To illustrate usage of the deduplication tool, we use data about musical albums, downloaded originally from http://hpi.de/de/naumann/projects/data-quality-and-cleansing/annealing-standard.html#c123255. For this example, we have extracted a random sample of about 20% of the original data, and split it into four SFrames based on genre. The preprocessed data can be downloaded (and saved to your machine) from the Dato public datasets bucket with the following code.

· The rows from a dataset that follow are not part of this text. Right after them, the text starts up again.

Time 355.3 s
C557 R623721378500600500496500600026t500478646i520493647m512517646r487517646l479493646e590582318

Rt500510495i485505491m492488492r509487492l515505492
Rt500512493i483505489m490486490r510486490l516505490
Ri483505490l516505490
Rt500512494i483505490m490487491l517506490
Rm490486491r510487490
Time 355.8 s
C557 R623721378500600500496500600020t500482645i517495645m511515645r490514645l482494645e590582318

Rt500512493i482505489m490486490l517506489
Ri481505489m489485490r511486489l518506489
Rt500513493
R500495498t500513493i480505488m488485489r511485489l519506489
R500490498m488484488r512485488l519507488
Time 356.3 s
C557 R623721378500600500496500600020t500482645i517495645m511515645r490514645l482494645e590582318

This download is about 7MB.
import os
import graphlab as gl
import graphlab.aggregate as agg
genres = ['rock', 'americana', 'classical', 'misc']
data = {}
for g in genres:
if os.path.exists('{}_albums'.format(g)):
print "Loading genre '{}' from local SFrame....".format(g)

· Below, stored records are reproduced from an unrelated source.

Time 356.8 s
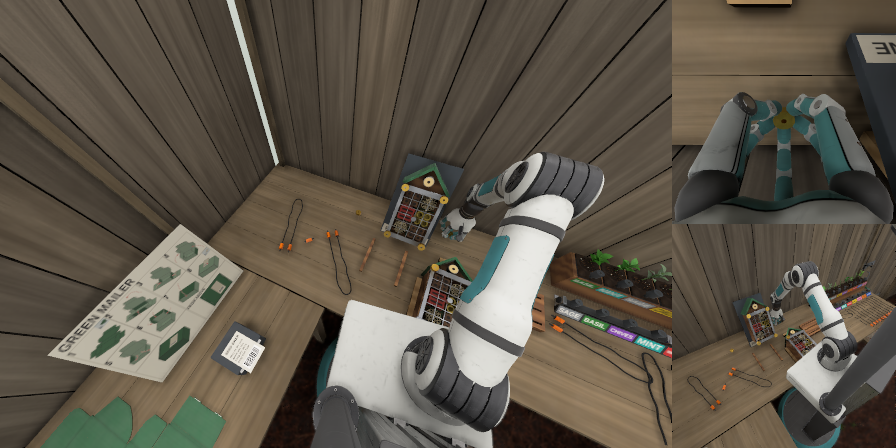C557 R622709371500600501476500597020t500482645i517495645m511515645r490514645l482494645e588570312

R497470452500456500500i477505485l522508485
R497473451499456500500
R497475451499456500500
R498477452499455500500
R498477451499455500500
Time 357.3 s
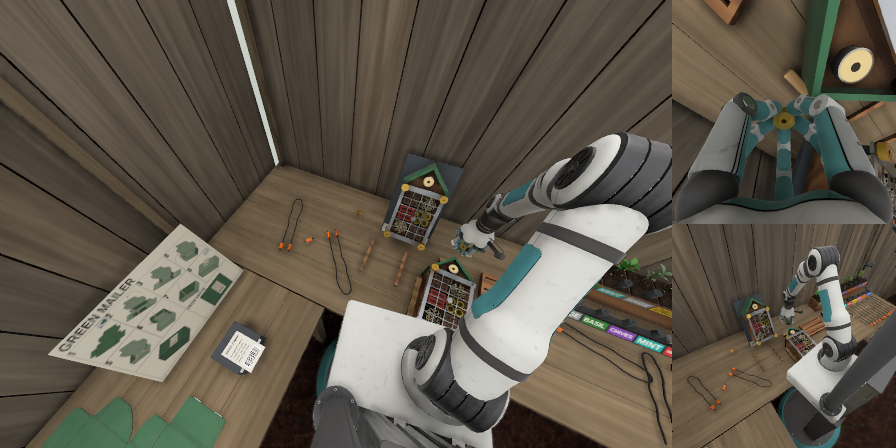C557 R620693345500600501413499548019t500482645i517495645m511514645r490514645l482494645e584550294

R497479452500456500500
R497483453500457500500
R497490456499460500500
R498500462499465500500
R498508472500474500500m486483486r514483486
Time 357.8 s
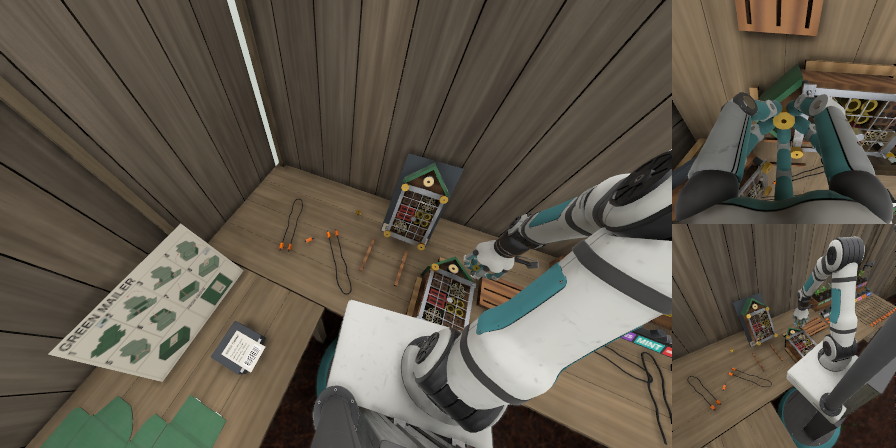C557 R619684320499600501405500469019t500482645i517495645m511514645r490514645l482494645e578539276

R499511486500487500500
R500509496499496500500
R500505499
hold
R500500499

data[g] = gl.load_sframe('{}_albums'.format(g))
else:
print "Downloading genre '{}' from S3 bucket....".format(g)
data[g] = gl.load_sframe(
'http://s3.amazonaws.com/dato-datasets/dedupe_albums/{}_albums'.format(g))
data[g].save('{}_albums'.format(g))
As usual, our first step is to look at the data:
data['rock'].print_rows(5)
+---------+--------------+-----------------+-------------------------------+
| disc_id | freedbdiscid | artist_name | disc_title |
+---------+--------------+-----------------+-------------------------------+
| 166 | 1075217 | Various | Mega Hits'80 S-03 |
| 719 | 33670401 | Dead Can Dance | Sambatiki |
| 829 | 34061313 | Alice Cooper | Anselmo Valencia Amphithea... |
| 1810 | 51495699 | Kasabian | Kasabian-Ulimate Version- |
| 2013 | 68222994 | Various Artists | Fear Candy14 |
+---------+--------------+-----------------+-------------------------------+
+-------------+---------------+-------------+--------------+---------------+
| genre_title | disc_released | disc_tracks | disc_seconds | disc_language |
+-------------+---------------+-------------+--------------+---------------+
| Rock | 1994 | 17 | 4200 | eng |
| Alternative | 1999 | 1 | 453 | |
| Hard Rock | 2003 | 1 | 1980 | |
| Rock | 2005 | 19 | 4547 | |
| Metal | 2005 | 18 | 4352 | eng |
| ... | ... | ... | ... | ... |
+-------------+---------------+-------------+--------------+---------------+
[23202 rows x 9 columns]
For this example, we define a distance that is a weighted sum of Euclidean distance on the album length (in seconds), weighted Jaccard distance on the artist name and album title, and Levenshtein distance on the genre. Note that if you pass a composite distance to the deduplication toolkit, there is no need to specify the 'features' parameter; the composite distance already defines the relevant features.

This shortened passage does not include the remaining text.